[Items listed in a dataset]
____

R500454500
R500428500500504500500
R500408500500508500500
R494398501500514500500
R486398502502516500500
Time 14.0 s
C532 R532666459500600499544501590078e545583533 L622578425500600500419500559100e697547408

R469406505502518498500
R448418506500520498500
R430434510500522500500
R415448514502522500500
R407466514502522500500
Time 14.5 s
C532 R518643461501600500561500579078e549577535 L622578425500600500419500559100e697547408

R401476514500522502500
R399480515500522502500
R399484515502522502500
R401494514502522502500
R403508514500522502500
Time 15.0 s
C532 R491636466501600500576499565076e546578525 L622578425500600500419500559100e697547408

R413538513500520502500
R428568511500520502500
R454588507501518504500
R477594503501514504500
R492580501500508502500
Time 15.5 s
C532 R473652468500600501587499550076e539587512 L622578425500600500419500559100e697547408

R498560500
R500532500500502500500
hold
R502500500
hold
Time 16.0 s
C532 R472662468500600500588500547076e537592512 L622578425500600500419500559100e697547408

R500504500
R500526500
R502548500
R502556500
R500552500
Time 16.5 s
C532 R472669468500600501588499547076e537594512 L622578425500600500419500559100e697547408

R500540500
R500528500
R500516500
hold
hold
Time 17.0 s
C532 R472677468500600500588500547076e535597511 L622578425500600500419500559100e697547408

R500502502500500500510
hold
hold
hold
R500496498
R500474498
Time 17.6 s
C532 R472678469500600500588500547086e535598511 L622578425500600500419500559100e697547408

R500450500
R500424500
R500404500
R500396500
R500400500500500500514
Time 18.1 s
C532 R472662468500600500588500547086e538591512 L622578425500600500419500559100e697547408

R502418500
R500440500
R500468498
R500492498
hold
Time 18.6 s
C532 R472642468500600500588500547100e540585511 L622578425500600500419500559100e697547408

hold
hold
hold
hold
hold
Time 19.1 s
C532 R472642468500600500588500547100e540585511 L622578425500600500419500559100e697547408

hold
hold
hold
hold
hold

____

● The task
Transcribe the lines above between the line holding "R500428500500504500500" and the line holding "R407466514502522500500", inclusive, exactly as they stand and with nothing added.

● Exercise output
R500428500500504500500
R500408500500508500500
R494398501500514500500
R486398502502516500500
Time 14.0 s
C532 R532666459500600499544501590078e545583533 L622578425500600500419500559100e697547408

R469406505502518498500
R448418506500520498500
R430434510500522500500
R415448514502522500500
R407466514502522500500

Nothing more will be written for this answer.